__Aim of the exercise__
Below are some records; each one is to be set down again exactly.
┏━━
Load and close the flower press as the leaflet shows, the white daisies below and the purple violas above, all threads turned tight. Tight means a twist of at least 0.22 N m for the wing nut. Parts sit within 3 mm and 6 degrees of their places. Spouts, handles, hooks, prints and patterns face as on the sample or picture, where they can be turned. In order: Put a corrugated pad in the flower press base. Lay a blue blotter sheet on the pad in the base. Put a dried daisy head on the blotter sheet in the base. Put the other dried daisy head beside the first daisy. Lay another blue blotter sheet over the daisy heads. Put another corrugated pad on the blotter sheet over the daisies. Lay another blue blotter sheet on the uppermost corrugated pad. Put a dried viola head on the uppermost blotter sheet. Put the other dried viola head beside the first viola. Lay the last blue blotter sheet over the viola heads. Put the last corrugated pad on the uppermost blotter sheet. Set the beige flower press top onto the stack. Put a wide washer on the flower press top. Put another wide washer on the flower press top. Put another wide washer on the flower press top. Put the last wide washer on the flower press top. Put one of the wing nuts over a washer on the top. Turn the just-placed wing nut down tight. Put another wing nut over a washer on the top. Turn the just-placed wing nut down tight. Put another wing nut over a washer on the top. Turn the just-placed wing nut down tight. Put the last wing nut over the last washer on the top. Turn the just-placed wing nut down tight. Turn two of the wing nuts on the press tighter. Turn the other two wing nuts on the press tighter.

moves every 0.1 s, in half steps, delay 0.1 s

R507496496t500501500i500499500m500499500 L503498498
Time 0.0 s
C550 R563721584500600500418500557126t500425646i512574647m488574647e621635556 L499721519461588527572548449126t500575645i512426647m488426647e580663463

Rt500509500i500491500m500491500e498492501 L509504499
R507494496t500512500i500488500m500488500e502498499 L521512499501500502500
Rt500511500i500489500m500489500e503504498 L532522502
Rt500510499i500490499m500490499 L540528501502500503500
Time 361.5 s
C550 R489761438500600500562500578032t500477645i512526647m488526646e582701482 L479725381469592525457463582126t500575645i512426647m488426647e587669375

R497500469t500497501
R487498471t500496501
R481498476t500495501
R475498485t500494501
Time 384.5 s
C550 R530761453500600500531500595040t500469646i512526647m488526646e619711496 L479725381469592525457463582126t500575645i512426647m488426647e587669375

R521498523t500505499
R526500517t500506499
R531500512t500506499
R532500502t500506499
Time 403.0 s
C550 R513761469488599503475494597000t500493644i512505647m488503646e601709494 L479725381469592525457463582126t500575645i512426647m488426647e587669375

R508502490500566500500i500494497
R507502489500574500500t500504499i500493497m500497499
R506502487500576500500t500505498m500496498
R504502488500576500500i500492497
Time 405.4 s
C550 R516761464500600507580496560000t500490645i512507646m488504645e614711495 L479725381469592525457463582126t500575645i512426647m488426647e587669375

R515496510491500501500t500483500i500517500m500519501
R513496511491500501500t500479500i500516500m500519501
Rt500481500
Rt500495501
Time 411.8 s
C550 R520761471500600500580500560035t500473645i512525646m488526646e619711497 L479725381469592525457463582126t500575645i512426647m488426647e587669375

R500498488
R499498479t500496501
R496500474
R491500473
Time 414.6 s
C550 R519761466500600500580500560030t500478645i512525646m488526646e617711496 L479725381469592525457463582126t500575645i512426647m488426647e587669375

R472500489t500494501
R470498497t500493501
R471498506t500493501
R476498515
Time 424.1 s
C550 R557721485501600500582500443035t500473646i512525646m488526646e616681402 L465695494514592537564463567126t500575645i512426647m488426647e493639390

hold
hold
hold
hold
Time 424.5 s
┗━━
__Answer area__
Load and close the flower press as the leaflet shows, the white daisies below and the purple violas above, all threads turned tight. Tight means a twist of at least 0.22 N m for the wing nut. Parts sit within 3 mm and 6 degrees of their places. Spouts, handles, hooks, prints and patterns face as on the sample or picture, where they can be turned. In order: Put a corrugated pad in the flower press base. Lay a blue blotter sheet on the pad in the base. Put a dried daisy head on the blotter sheet in the base. Put the other dried daisy head beside the first daisy. Lay another blue blotter sheet over the daisy heads. Put another corrugated pad on the blotter sheet over the daisies. Lay another blue blotter sheet on the uppermost corrugated pad. Put a dried viola head on the uppermost blotter sheet. Put the other dried viola head beside the first viola. Lay the last blue blotter sheet over the viola heads. Put the last corrugated pad on the uppermost blotter sheet. Set the beige flower press top onto the stack. Put a wide washer on the flower press top. Put another wide washer on the flower press top. Put another wide washer on the flower press top. Put the last wide washer on the flower press top. Put one of the wing nuts over a washer on the top. Turn the just-placed wing nut down tight. Put another wing nut over a washer on the top. Turn the just-placed wing nut down tight. Put another wing nut over a washer on the top. Turn the just-placed wing nut down tight. Put the last wing nut over the last washer on the top. Turn the just-placed wing nut down tight. Turn two of the wing nuts on the press tighter. Turn the other two wing nuts on the press tighter.

moves every 0.1 s, in half steps, delay 0.1 s

R507496496t500501500i500499500m500499500 L503498498
Time 0.0 s
C550 R563721584500600500418500557126t500425646i512574647m488574647e621635556 L499721519461588527572548449126t500575645i512426647m488426647e580663463

Rt500509500i500491500m500491500e498492501 L509504499
R507494496t500512500i500488500m500488500e502498499 L521512499501500502500
Rt500511500i500489500m500489500e503504498 L532522502
Rt500510499i500490499m500490499 L540528501502500503500
Time 361.5 s
C550 R489761438500600500562500578032t500477645i512526647m488526646e582701482 L479725381469592525457463582126t500575645i512426647m488426647e587669375

R497500469t500497501
R487498471t500496501
R481498476t500495501
R475498485t500494501
Time 384.5 s
C550 R530761453500600500531500595040t500469646i512526647m488526646e619711496 L479725381469592525457463582126t500575645i512426647m488426647e587669375

R521498523t500505499
R526500517t500506499
R531500512t500506499
R532500502t500506499
Time 403.0 s
C550 R513761469488599503475494597000t500493644i512505647m488503646e601709494 L479725381469592525457463582126t500575645i512426647m488426647e587669375

R508502490500566500500i500494497
R507502489500574500500t500504499i500493497m500497499
R506502487500576500500t500505498m500496498
R504502488500576500500i500492497
Time 405.4 s
C550 R516761464500600507580496560000t500490645i512507646m488504645e614711495 L479725381469592525457463582126t500575645i512426647m488426647e587669375

R515496510491500501500t500483500i500517500m500519501
R513496511491500501500t500479500i500516500m500519501
Rt500481500
Rt500495501
Time 411.8 s
C550 R520761471500600500580500560035t500473645i512525646m488526646e619711497 L479725381469592525457463582126t500575645i512426647m488426647e587669375

R500498488
R499498479t500496501
R496500474
R491500473
Time 414.6 s
C550 R519761466500600500580500560030t500478645i512525646m488526646e617711496 L479725381469592525457463582126t500575645i512426647m488426647e587669375

R472500489t500494501
R470498497t500493501
R471498506t500493501
R476498515
Time 424.1 s
C550 R557721485501600500582500443035t500473646i512525646m488526646e616681402 L465695494514592537564463567126t500575645i512426647m488426647e493639390

hold
hold
hold
hold
Time 424.5 s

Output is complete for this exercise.